John Huizenga was the co-chair of the 1989 DoE review, and he wrote in about 1993, in the second edition of his book on cold fusion about the Miles finding of heat/helium correlation that, if confirmed, it would solve a major mystery of cold fusion, the ash.

Well? Was Miles confirmed? Storms certainly claims so, and that is a reasonable claim, but ... if it's not true, then confirming Miles would be long, long overdue. And if it is true, getting a more accurate measure could help discriminate between alternate theories as to mechanism.

It is time that the DoE follow its own recommendations. They were unanimous in 2004. So why is anyone second-guessing them?

*If* your friend, Mr. Bowery, is in doubt about the reality of cold fusion, and because of the vast possible implications from the reality of cold fusion, and if he now represents private interests, funding careful research with this could be crucial as a matter of due diligence. This work should be bypassed only by those already convinced that cold fusion is real.

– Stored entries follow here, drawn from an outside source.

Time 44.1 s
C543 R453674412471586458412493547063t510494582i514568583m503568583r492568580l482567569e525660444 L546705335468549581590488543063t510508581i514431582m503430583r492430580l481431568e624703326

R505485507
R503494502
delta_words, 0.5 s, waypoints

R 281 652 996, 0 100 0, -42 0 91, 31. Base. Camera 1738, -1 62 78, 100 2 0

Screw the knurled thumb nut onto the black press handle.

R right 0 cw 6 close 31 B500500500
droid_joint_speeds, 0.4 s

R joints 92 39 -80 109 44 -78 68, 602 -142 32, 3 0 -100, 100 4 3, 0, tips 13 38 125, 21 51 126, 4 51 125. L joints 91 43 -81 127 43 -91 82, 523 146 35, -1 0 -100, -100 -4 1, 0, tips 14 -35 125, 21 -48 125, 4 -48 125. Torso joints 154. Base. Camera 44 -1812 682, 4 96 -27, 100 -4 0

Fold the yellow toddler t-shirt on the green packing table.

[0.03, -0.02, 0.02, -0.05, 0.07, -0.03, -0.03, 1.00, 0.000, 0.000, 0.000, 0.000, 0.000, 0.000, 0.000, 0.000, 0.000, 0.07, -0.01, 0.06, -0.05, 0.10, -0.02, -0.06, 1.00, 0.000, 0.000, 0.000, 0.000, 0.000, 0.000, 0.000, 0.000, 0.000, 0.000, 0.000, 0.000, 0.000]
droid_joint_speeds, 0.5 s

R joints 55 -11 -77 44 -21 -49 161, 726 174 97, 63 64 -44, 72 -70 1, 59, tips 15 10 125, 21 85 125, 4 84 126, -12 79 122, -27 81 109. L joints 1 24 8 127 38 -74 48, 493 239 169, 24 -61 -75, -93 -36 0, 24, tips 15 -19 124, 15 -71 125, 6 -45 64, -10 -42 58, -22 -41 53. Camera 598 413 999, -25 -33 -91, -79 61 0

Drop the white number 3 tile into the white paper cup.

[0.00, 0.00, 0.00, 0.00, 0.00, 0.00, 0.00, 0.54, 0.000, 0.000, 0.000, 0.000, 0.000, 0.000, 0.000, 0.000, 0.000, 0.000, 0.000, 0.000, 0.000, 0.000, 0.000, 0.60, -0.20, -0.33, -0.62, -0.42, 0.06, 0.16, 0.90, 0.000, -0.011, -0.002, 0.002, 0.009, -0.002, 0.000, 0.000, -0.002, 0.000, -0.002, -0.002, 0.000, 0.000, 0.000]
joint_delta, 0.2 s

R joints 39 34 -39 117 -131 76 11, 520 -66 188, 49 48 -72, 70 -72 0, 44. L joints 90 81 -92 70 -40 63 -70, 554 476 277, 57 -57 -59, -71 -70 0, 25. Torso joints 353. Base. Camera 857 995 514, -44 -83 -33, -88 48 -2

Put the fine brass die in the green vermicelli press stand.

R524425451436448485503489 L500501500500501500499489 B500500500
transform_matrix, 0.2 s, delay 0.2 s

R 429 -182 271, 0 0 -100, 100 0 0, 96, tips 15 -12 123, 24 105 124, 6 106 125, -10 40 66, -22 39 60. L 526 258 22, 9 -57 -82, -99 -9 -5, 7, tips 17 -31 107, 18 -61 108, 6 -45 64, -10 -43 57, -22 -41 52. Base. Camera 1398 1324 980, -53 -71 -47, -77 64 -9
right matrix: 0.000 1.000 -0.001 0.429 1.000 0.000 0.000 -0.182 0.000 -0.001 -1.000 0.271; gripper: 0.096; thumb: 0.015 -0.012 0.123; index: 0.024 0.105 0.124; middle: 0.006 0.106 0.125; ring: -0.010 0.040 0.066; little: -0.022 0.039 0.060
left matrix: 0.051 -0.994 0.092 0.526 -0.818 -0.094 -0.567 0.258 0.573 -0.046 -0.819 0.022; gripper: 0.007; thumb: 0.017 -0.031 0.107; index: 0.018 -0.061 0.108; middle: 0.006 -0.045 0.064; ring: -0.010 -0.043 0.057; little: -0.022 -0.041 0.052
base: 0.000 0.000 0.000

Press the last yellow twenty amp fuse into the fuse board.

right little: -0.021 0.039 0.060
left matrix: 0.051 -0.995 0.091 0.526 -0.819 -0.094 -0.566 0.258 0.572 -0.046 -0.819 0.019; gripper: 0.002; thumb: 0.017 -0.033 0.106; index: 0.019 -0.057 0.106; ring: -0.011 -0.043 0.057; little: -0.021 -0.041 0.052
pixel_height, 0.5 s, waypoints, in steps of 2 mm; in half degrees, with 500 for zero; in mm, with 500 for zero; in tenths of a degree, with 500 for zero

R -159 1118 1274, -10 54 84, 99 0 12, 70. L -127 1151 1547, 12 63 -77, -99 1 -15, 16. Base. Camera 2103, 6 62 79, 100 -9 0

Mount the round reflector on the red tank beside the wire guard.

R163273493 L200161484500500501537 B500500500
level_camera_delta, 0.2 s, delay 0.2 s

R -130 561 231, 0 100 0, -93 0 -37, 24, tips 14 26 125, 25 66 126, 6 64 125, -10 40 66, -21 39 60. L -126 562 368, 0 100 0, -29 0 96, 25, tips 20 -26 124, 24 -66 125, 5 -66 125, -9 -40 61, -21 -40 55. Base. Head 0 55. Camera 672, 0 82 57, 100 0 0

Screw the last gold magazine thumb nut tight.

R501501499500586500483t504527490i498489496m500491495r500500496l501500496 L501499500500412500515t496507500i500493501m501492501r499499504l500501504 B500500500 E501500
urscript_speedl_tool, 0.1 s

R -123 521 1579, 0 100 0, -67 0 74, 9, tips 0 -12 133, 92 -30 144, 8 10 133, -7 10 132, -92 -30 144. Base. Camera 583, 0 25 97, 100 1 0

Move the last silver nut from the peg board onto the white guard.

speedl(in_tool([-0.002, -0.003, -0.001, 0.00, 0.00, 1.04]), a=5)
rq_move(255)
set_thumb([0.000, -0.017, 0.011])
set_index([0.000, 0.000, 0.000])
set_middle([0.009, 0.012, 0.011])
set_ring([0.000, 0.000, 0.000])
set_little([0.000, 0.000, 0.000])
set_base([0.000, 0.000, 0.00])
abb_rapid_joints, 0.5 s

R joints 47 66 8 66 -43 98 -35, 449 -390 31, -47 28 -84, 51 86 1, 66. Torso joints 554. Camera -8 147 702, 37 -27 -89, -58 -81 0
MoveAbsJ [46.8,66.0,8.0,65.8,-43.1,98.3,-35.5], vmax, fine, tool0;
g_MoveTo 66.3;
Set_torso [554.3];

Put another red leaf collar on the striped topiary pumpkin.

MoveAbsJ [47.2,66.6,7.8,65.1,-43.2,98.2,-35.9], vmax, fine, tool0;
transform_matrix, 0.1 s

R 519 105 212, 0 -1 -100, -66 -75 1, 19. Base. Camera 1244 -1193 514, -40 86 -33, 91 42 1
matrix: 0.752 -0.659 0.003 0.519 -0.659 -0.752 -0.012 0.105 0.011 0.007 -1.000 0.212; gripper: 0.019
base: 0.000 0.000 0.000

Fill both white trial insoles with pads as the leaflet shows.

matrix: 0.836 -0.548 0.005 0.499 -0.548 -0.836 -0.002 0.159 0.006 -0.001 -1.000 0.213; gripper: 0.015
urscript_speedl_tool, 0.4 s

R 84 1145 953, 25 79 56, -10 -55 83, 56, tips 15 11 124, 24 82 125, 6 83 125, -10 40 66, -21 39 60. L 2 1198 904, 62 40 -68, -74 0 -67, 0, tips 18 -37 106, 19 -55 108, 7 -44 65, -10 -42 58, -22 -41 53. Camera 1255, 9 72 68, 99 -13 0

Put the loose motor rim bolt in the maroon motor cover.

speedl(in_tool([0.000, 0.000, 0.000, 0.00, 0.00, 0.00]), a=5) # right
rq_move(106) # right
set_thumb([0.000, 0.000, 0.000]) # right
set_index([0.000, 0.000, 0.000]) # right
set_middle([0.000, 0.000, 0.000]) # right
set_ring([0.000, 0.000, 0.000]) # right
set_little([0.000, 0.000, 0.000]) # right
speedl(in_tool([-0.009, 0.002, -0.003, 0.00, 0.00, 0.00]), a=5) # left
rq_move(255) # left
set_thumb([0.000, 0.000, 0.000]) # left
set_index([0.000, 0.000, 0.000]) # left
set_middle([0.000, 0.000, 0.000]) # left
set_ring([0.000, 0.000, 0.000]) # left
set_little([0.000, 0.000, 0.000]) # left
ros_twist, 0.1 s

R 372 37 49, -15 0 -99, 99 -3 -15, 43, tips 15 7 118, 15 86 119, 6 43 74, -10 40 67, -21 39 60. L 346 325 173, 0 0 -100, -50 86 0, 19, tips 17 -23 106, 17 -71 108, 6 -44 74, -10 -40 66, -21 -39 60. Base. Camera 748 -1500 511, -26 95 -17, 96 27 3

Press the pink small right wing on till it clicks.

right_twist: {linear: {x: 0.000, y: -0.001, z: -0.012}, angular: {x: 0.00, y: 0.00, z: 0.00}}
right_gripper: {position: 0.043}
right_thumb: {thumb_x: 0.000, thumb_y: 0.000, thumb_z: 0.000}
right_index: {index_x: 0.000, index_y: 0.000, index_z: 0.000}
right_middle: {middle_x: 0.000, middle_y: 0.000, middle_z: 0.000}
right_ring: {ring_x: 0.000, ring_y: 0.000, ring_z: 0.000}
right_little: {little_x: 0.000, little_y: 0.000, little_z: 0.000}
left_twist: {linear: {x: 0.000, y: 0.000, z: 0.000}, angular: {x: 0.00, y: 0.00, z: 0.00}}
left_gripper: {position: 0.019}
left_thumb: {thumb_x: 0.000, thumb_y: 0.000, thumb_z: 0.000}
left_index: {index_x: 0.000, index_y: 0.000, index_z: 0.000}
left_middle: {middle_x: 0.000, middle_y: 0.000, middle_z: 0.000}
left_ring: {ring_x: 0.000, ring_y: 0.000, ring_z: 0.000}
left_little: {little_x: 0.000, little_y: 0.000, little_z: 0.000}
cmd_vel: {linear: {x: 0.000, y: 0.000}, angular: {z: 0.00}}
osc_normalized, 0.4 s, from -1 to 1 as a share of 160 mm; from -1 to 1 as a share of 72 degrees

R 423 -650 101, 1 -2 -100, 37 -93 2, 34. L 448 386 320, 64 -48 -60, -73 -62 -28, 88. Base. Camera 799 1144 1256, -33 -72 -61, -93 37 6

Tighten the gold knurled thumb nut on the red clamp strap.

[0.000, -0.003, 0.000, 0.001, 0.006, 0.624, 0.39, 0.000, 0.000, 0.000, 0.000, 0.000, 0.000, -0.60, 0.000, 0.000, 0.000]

Most cold fusion approaches are famously unreliable, and making them reliable is probably going to take a lot more research; without understanding the mechanism ("fusion" does not tell us nearly enough), engineering the effect will be hit-or-miss. Just testing this or that approach can give very misleading results. Unless helium is measured.

This work should first be done with a protocol known to be reasonably successful. It doesn't have to be "reliable," and heat results can vary greatly.